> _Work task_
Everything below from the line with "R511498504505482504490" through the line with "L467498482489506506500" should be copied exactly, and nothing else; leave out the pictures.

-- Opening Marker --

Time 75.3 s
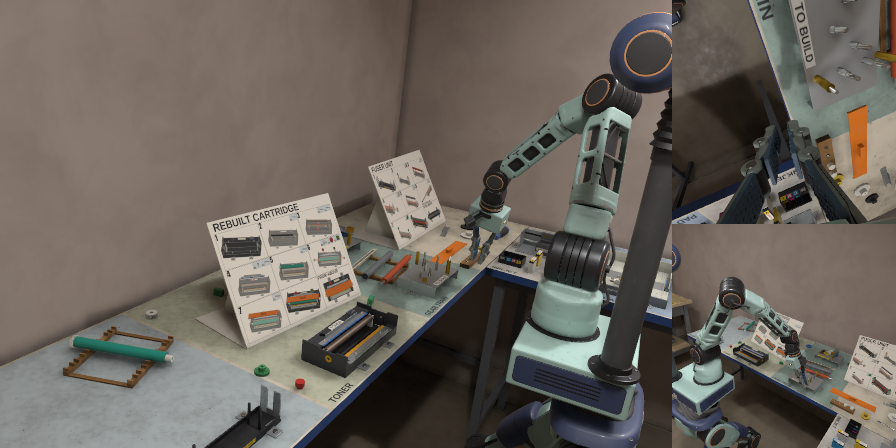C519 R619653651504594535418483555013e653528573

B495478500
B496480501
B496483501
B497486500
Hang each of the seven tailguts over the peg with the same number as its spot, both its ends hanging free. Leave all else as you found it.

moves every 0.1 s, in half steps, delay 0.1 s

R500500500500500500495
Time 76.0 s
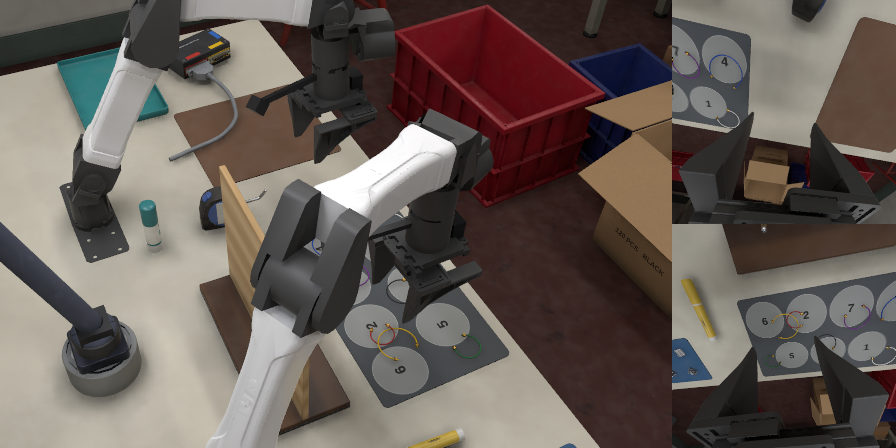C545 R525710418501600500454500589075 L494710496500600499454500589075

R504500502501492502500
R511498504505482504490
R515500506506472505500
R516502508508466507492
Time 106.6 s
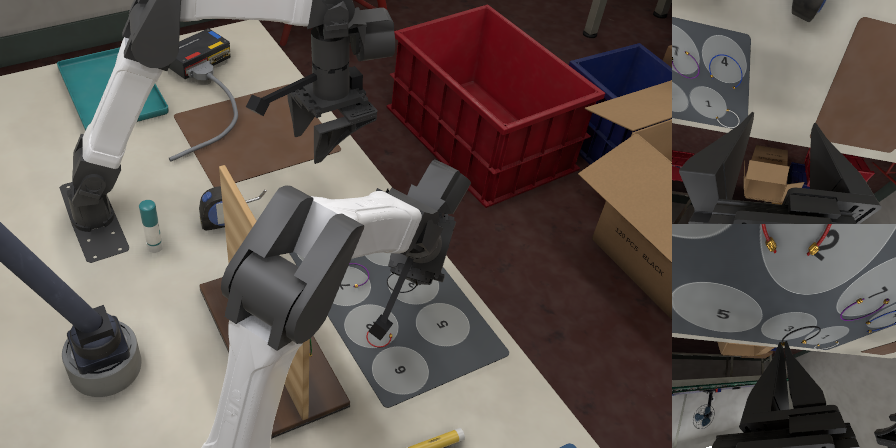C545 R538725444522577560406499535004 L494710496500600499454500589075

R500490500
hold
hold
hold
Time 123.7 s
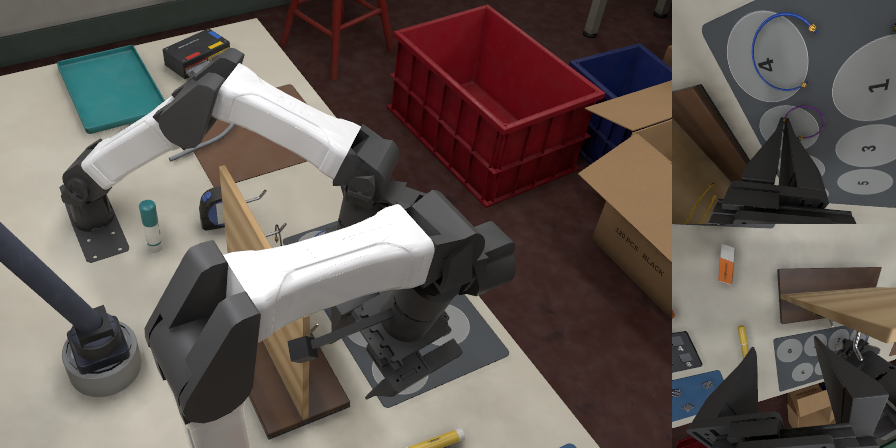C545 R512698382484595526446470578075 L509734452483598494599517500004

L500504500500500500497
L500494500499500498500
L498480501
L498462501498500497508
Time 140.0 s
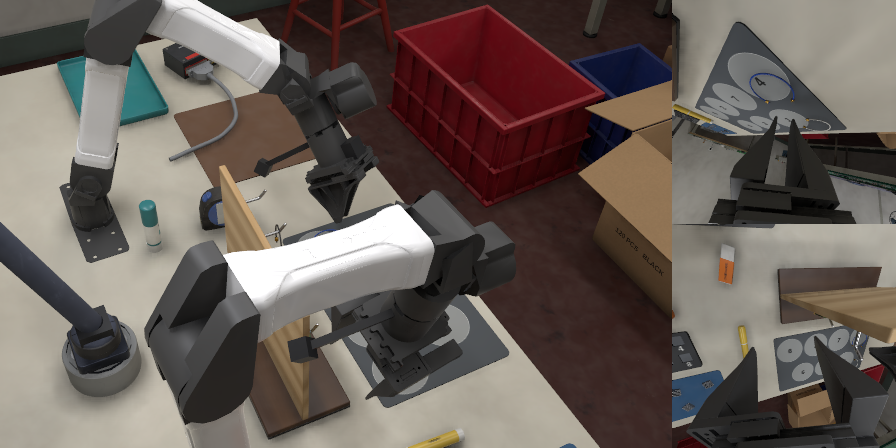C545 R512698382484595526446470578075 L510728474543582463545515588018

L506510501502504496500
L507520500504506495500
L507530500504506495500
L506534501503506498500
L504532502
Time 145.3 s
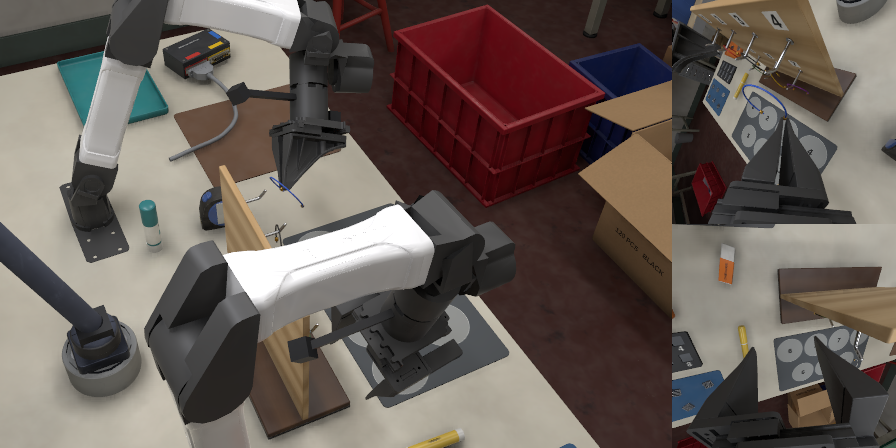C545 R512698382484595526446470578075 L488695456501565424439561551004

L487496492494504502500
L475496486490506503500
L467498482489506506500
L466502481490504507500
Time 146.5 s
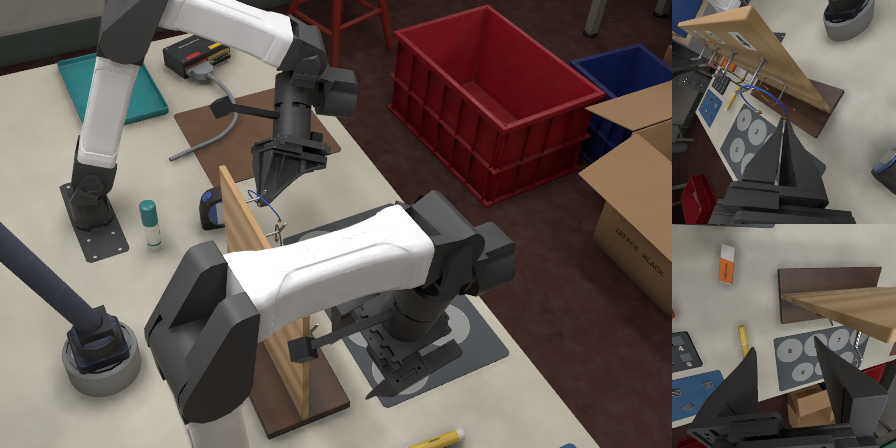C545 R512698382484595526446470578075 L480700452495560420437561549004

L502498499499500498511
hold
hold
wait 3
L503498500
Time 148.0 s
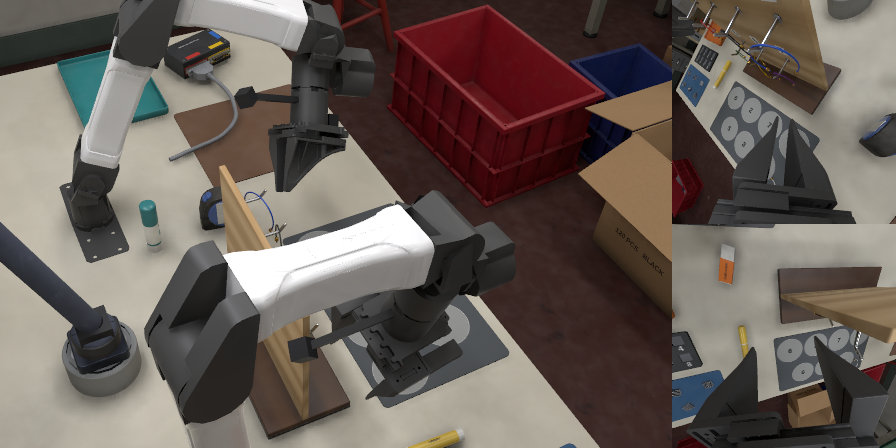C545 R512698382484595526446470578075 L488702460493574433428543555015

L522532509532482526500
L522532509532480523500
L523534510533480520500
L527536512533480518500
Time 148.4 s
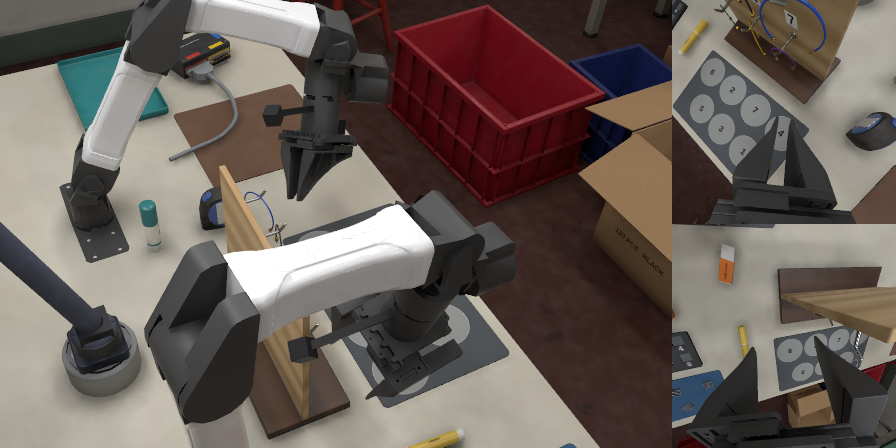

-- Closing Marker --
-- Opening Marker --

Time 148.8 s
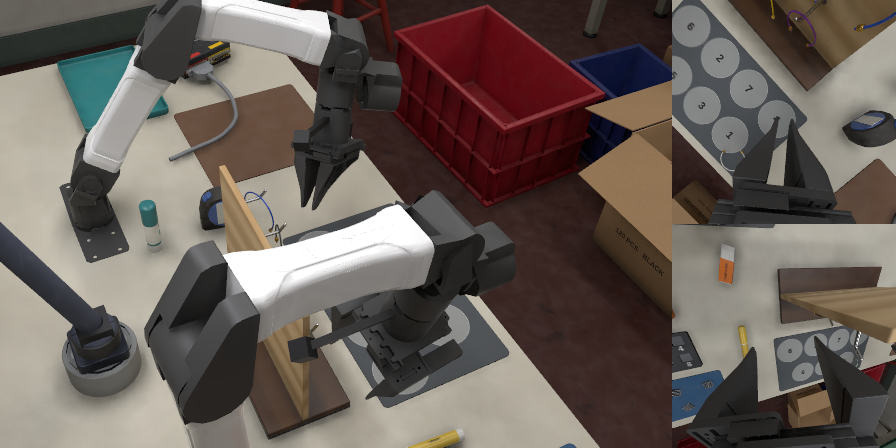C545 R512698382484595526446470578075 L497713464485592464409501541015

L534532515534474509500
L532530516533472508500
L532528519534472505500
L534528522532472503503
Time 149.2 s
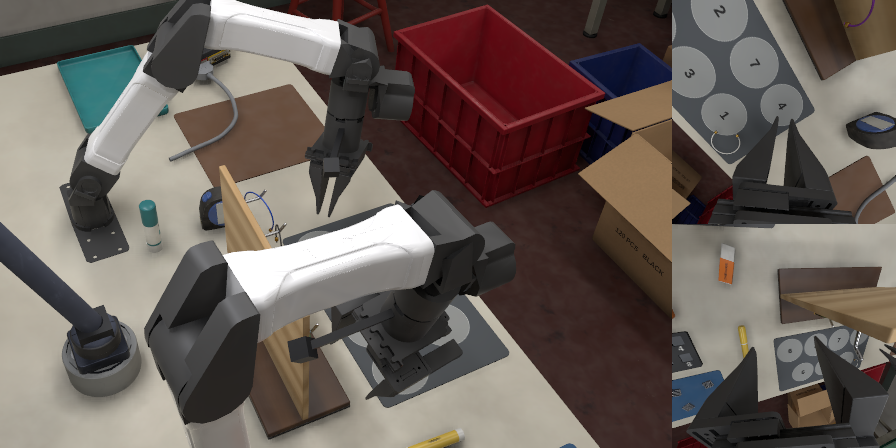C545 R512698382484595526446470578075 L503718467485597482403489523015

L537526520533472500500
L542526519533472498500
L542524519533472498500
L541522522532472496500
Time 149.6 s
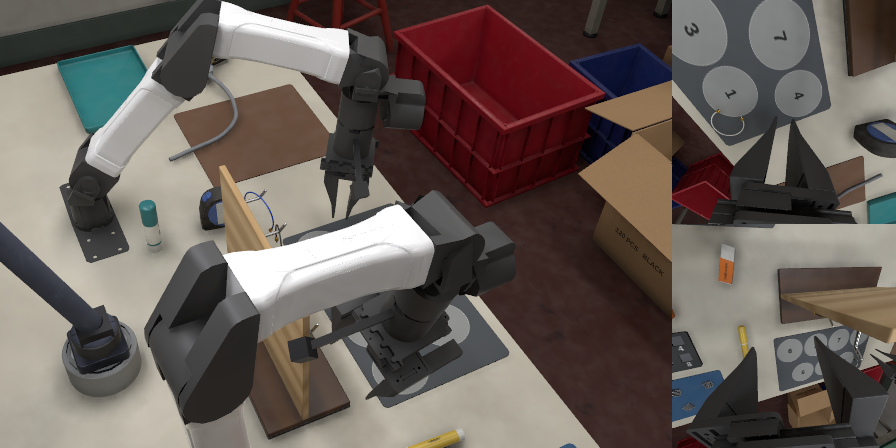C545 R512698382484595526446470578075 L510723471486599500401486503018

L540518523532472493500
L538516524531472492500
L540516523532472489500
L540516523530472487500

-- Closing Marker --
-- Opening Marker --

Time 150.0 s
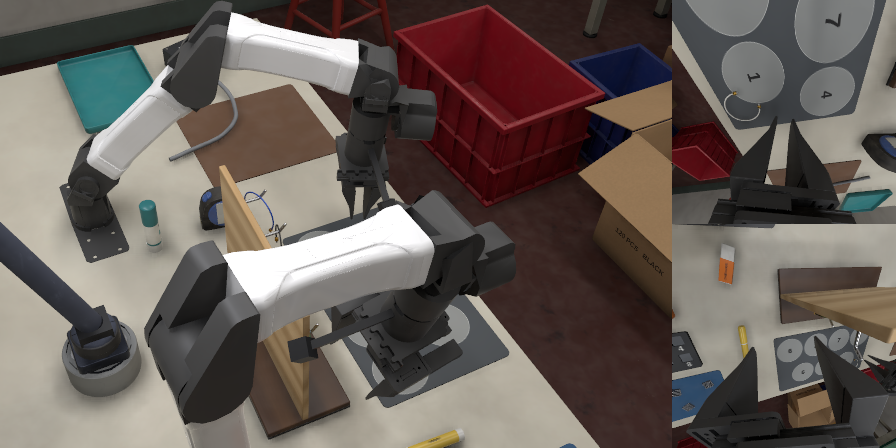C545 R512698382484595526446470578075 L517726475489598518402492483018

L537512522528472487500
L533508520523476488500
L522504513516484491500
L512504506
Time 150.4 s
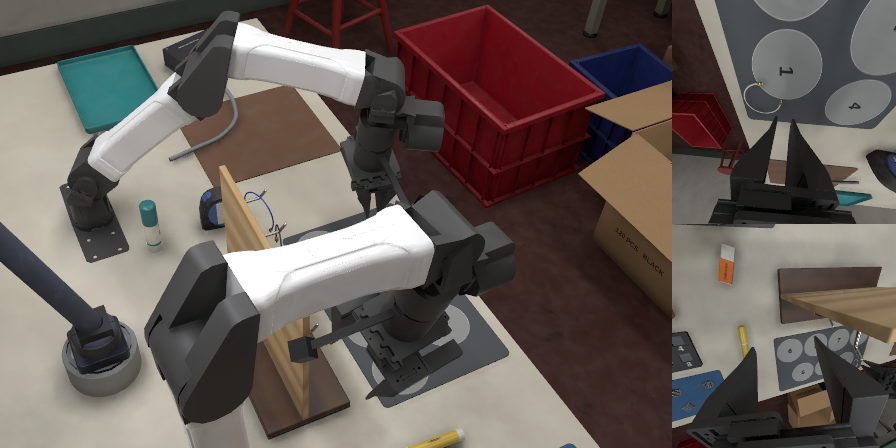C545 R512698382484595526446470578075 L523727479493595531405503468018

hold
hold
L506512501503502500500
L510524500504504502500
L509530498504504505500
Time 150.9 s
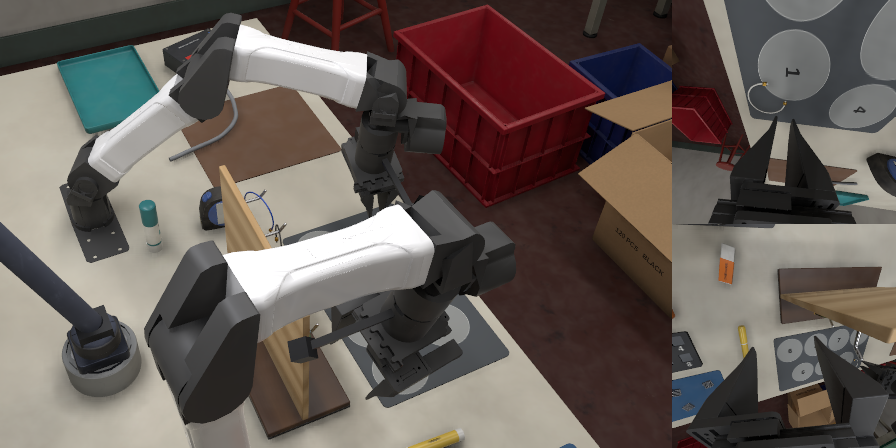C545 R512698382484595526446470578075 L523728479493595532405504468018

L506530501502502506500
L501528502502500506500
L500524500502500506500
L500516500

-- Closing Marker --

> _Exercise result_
R511498504505482504490
R515500506506472505500
R516502508508466507492
Time 106.6 s
C545 R538725444522577560406499535004 L494710496500600499454500589075

R500490500
hold
hold
hold
Time 123.7 s
C545 R512698382484595526446470578075 L509734452483598494599517500004

L500504500500500500497
L500494500499500498500
L498480501
L498462501498500497508
Time 140.0 s
C545 R512698382484595526446470578075 L510728474543582463545515588018

L506510501502504496500
L507520500504506495500
L507530500504506495500
L506534501503506498500
L504532502
Time 145.3 s
C545 R512698382484595526446470578075 L488695456501565424439561551004

L487496492494504502500
L475496486490506503500
L467498482489506506500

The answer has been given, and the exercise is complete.